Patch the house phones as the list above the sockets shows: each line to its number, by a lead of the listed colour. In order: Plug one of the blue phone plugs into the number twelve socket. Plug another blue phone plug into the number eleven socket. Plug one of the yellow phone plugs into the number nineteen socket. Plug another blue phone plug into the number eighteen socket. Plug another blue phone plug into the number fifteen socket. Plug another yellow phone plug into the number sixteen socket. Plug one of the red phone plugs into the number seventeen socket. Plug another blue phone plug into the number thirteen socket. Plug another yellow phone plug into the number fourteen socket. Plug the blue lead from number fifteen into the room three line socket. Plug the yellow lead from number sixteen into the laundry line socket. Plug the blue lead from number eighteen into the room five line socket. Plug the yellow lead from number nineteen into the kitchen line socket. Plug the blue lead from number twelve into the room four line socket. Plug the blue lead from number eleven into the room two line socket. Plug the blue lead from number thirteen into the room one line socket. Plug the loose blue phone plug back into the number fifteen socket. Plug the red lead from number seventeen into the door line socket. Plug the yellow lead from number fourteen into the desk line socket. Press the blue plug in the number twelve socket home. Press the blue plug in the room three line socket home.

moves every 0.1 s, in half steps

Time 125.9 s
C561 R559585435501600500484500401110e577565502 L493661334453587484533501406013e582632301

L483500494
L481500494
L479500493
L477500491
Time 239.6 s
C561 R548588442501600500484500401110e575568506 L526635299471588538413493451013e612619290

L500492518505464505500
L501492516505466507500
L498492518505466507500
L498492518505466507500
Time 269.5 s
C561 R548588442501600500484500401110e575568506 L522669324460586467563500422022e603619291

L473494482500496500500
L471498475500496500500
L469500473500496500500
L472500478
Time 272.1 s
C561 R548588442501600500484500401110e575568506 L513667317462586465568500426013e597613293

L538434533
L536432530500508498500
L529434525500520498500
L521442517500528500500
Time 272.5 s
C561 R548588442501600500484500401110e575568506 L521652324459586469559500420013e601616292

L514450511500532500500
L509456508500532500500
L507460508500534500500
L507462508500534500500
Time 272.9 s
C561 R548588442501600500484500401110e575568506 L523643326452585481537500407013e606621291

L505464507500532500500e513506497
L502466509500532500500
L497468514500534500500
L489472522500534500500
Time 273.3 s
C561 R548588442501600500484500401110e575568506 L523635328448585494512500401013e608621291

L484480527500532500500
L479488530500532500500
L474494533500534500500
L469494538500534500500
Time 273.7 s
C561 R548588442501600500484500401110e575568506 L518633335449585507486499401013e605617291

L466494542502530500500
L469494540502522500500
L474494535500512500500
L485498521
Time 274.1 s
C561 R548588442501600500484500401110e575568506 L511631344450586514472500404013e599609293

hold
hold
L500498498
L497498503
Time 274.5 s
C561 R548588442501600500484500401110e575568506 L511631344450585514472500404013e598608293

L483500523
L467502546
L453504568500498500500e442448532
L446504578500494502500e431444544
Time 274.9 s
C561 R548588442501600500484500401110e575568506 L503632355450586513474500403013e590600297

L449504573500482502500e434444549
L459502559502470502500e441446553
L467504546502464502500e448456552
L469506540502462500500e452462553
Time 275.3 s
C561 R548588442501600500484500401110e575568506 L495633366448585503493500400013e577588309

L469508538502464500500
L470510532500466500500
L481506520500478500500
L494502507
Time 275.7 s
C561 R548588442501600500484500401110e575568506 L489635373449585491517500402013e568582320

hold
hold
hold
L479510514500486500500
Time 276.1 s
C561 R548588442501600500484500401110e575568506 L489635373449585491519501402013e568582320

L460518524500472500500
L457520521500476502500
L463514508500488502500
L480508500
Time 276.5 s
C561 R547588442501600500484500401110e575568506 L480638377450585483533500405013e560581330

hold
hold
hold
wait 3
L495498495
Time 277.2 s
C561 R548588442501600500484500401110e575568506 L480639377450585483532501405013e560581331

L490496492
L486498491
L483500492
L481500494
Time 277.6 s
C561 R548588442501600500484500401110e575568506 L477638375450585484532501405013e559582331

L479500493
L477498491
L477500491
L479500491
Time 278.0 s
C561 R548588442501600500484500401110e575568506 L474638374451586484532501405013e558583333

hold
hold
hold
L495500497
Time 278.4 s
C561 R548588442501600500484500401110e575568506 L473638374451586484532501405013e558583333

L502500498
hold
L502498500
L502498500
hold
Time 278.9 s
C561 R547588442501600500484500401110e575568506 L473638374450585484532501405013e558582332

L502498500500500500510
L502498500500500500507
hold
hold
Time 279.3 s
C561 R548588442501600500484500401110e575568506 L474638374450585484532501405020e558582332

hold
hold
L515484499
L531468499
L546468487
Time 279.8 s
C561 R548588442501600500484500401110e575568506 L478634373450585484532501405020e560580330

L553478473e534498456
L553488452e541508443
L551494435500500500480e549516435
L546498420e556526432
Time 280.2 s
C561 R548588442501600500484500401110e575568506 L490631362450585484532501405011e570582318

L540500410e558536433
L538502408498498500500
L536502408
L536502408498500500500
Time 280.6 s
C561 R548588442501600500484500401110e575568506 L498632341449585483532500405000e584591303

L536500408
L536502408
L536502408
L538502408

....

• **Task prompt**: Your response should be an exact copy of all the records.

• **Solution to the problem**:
Patch the house phones as the list above the sockets shows: each line to its number, by a lead of the listed colour. In order: Plug one of the blue phone plugs into the number twelve socket. Plug another blue phone plug into the number eleven socket. Plug one of the yellow phone plugs into the number nineteen socket. Plug another blue phone plug into the number eighteen socket. Plug another blue phone plug into the number fifteen socket. Plug another yellow phone plug into the number sixteen socket. Plug one of the red phone plugs into the number seventeen socket. Plug another blue phone plug into the number thirteen socket. Plug another yellow phone plug into the number fourteen socket. Plug the blue lead from number fifteen into the room three line socket. Plug the yellow lead from number sixteen into the laundry line socket. Plug the blue lead from number eighteen into the room five line socket. Plug the yellow lead from number nineteen into the kitchen line socket. Plug the blue lead from number twelve into the room four line socket. Plug the blue lead from number eleven into the room two line socket. Plug the blue lead from number thirteen into the room one line socket. Plug the loose blue phone plug back into the number fifteen socket. Plug the red lead from number seventeen into the door line socket. Plug the yellow lead from number fourteen into the desk line socket. Press the blue plug in the number twelve socket home. Press the blue plug in the room three line socket home.

moves every 0.1 s, in half steps

Time 125.9 s
C561 R559585435501600500484500401110e577565502 L493661334453587484533501406013e582632301

L483500494
L481500494
L479500493
L477500491
Time 239.6 s
C561 R548588442501600500484500401110e575568506 L526635299471588538413493451013e612619290

L500492518505464505500
L501492516505466507500
L498492518505466507500
L498492518505466507500
Time 269.5 s
C561 R548588442501600500484500401110e575568506 L522669324460586467563500422022e603619291

L473494482500496500500
L471498475500496500500
L469500473500496500500
L472500478
Time 272.1 s
C561 R548588442501600500484500401110e575568506 L513667317462586465568500426013e597613293

L538434533
L536432530500508498500
L529434525500520498500
L521442517500528500500
Time 272.5 s
C561 R548588442501600500484500401110e575568506 L521652324459586469559500420013e601616292

L514450511500532500500
L509456508500532500500
L507460508500534500500
L507462508500534500500
Time 272.9 s
C561 R548588442501600500484500401110e575568506 L523643326452585481537500407013e606621291

L505464507500532500500e513506497
L502466509500532500500
L497468514500534500500
L489472522500534500500
Time 273.3 s
C561 R548588442501600500484500401110e575568506 L523635328448585494512500401013e608621291

L484480527500532500500
L479488530500532500500
L474494533500534500500
L469494538500534500500
Time 273.7 s
C561 R548588442501600500484500401110e575568506 L518633335449585507486499401013e605617291

L466494542502530500500
L469494540502522500500
L474494535500512500500
L485498521
Time 274.1 s
C561 R548588442501600500484500401110e575568506 L511631344450586514472500404013e599609293

hold
hold
L500498498
L497498503
Time 274.5 s
C561 R548588442501600500484500401110e575568506 L511631344450585514472500404013e598608293

L483500523
L467502546
L453504568500498500500e442448532
L446504578500494502500e431444544
Time 274.9 s
C561 R548588442501600500484500401110e575568506 L503632355450586513474500403013e590600297

L449504573500482502500e434444549
L459502559502470502500e441446553
L467504546502464502500e448456552
L469506540502462500500e452462553
Time 275.3 s
C561 R548588442501600500484500401110e575568506 L495633366448585503493500400013e577588309

L469508538502464500500
L470510532500466500500
L481506520500478500500
L494502507
Time 275.7 s
C561 R548588442501600500484500401110e575568506 L489635373449585491517500402013e568582320

hold
hold
hold
L479510514500486500500
Time 276.1 s
C561 R548588442501600500484500401110e575568506 L489635373449585491519501402013e568582320

L460518524500472500500
L457520521500476502500
L463514508500488502500
L480508500
Time 276.5 s
C561 R547588442501600500484500401110e575568506 L480638377450585483533500405013e560581330

hold
hold
hold
wait 3
L495498495
Time 277.2 s
C561 R548588442501600500484500401110e575568506 L480639377450585483532501405013e560581331

L490496492
L486498491
L483500492
L481500494
Time 277.6 s
C561 R548588442501600500484500401110e575568506 L477638375450585484532501405013e559582331

L479500493
L477498491
L477500491
L479500491
Time 278.0 s
C561 R548588442501600500484500401110e575568506 L474638374451586484532501405013e558583333

hold
hold
hold
L495500497
Time 278.4 s
C561 R548588442501600500484500401110e575568506 L473638374451586484532501405013e558583333

L502500498
hold
L502498500
L502498500
hold
Time 278.9 s
C561 R547588442501600500484500401110e575568506 L473638374450585484532501405013e558582332

L502498500500500500510
L502498500500500500507
hold
hold
Time 279.3 s
C561 R548588442501600500484500401110e575568506 L474638374450585484532501405020e558582332

hold
hold
L515484499
L531468499
L546468487
Time 279.8 s
C561 R548588442501600500484500401110e575568506 L478634373450585484532501405020e560580330

L553478473e534498456
L553488452e541508443
L551494435500500500480e549516435
L546498420e556526432
Time 280.2 s
C561 R548588442501600500484500401110e575568506 L490631362450585484532501405011e570582318

L540500410e558536433
L538502408498498500500
L536502408
L536502408498500500500
Time 280.6 s
C561 R548588442501600500484500401110e575568506 L498632341449585483532500405000e584591303

L536500408
L536502408
L536502408
L538502408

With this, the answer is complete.